Detection and Identification of Sensor Attacks Using Partially Attack-Free Data

In this paper, we investigate data-driven attack detection and identification in a model-free setting. We consider a practically motivated scenario in which the available dataset may be compromised by malicious sensor attacks, but contains an unknown, contiguous, partially attack-free interval. The control input is assumed to include a small stochastic watermarking signal. Under these assumptions, we establish sufficient conditions for attack detection and identification from partially attack-free data. We also develop data-driven detection and identification procedures and characterize their computational complexity. Notably, the proposed framework does not impose a limit on the number of compromised sensors; thus, it can detect and identify attacks even when all sensor outputs are compromised outside the attack-free interval, provided that the attack-free interval is sufficiently long. Finally, we demonstrate the effectiveness of the proposed framework via numerical simulations.

💡 Research Summary

The paper addresses the problem of detecting and identifying sensor attacks in discrete‑time linear time‑invariant systems without requiring a prior mathematical model. The authors consider a realistic scenario where the available input‑output dataset may already be corrupted by malicious false‑data injection attacks, yet it contains an unknown contiguous interval during which no attacks occur (a “partially attack‑free interval”). The location and length of this clean interval are not known a priori. To enable data‑driven analysis, the control input is deliberately augmented with a small i.i.d. Gaussian watermark signal. This stochastic excitation serves two purposes: (i) it guarantees persistent excitation of arbitrary order with probability one, thereby satisfying the rank conditions needed for subspace‑based methods; and (ii) it improves the detectability of attacks by making the system’s response statistically distinguishable from an adversarially crafted attack.

The system model is
 x(k+1)=A x(k)+B u(k), y(k)=C x(k)+a(k),
where a(k) denotes the sensor attack vector. The attacker is assumed to have full knowledge of the system state, inputs, outputs, and model, and can design a(k) arbitrarily, but the set of compromised sensors A* (size ℓ) is fixed over time and unknown to the defender.

Key contributions are:

1. Detection Condition – By constructing Hankel matrices of the input (U) and output (Y) over sliding windows of length q and T, the authors prove that, under the watermarking input, U(q,T)(k) has full row rank almost surely for any window. When a sufficiently long attack‑free interval exists (τ ≥ q+T−1), the left‑kernel of the clean output Hankel matrix can be identified, yielding a rank‑based test that distinguishes clean from attacked data. A heuristic detection algorithm is proposed that searches for a window where the residual of the rank test falls below a threshold, indicating the presence of the clean interval and thus confirming that an attack is occurring elsewhere.

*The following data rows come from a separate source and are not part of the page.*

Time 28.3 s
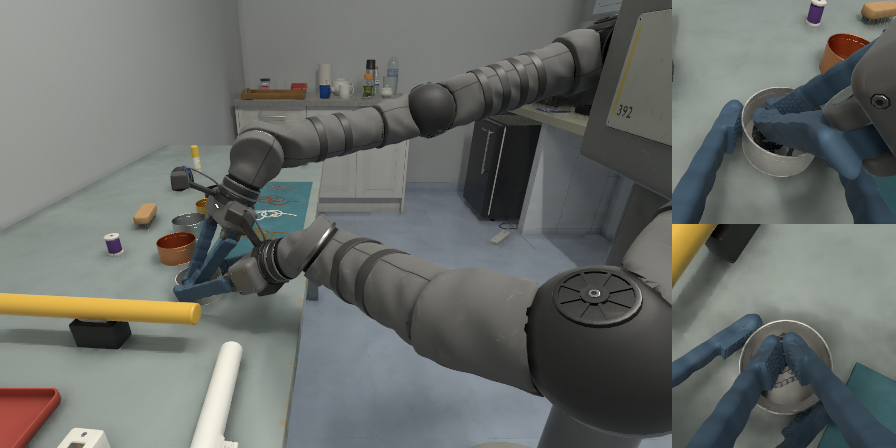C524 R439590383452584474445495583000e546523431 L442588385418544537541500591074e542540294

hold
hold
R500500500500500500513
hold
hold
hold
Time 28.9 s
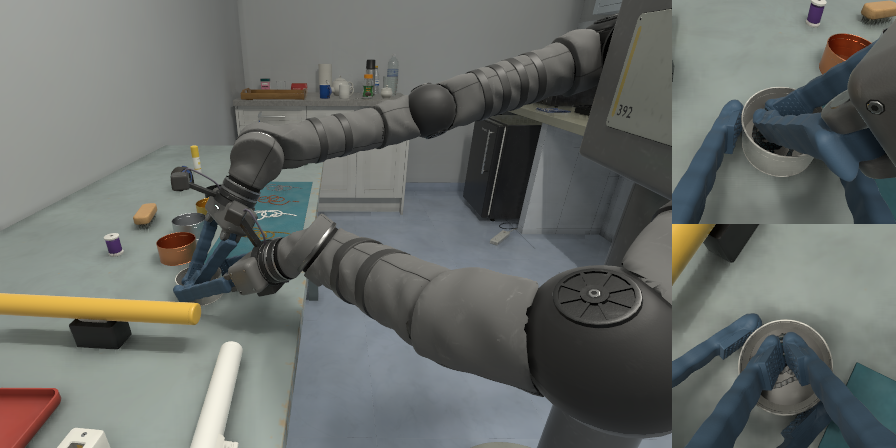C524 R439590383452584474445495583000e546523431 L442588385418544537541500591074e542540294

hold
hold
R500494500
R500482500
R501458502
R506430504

2. Identification Condition – Building on the detection result, the paper derives an SVD‑based criterion: the singular values of the concatenated input‑output Hankel matrix Z(q,T)(k) reveal the dimension of the subspace spanned by the clean data. By comparing the observed singular spectrum with the expected rank (mq+pq−ℓ), the algorithm can uniquely recover the compromised sensor set A*. The method does not impose any upper bound on ℓ; even if all sensors are compromised outside the clean interval, identification remains possible provided the clean interval is long enough.

3. Complexity Analysis – The detection algorithm requires O(N · mq · T) operations for constructing Hankel matrices and performing rank checks, while the identification algorithm adds an SVD step of O((mq+pq)³) per candidate window. Both complexities are polynomial and scalable for moderate‑size systems.

4. Simulation Validation – Numerical experiments on a 4‑state, 6‑sensor system illustrate that (i) the detection algorithm reliably flags attacks when the clean interval length τ exceeds roughly 2 · (q+T), (ii) the identification algorithm correctly recovers the compromised sensor set even when ℓ = p (all sensors attacked) outside the clean interval, and (iii) the false‑alarm rate remains low for modest watermark variance φ².

Overall, the work extends data‑driven security from the restrictive assumption of entirely clean historical data to a more practical setting where only a hidden clean segment is guaranteed. By leveraging random watermark excitation and rank‑based subspace techniques, the authors provide provable sufficient conditions for both detection and identification, together with concrete algorithms and complexity bounds. This contribution is significant for cyber‑physical systems where model identification is difficult, data may be partially compromised, and timely, accurate attack localization is essential for resilient operation.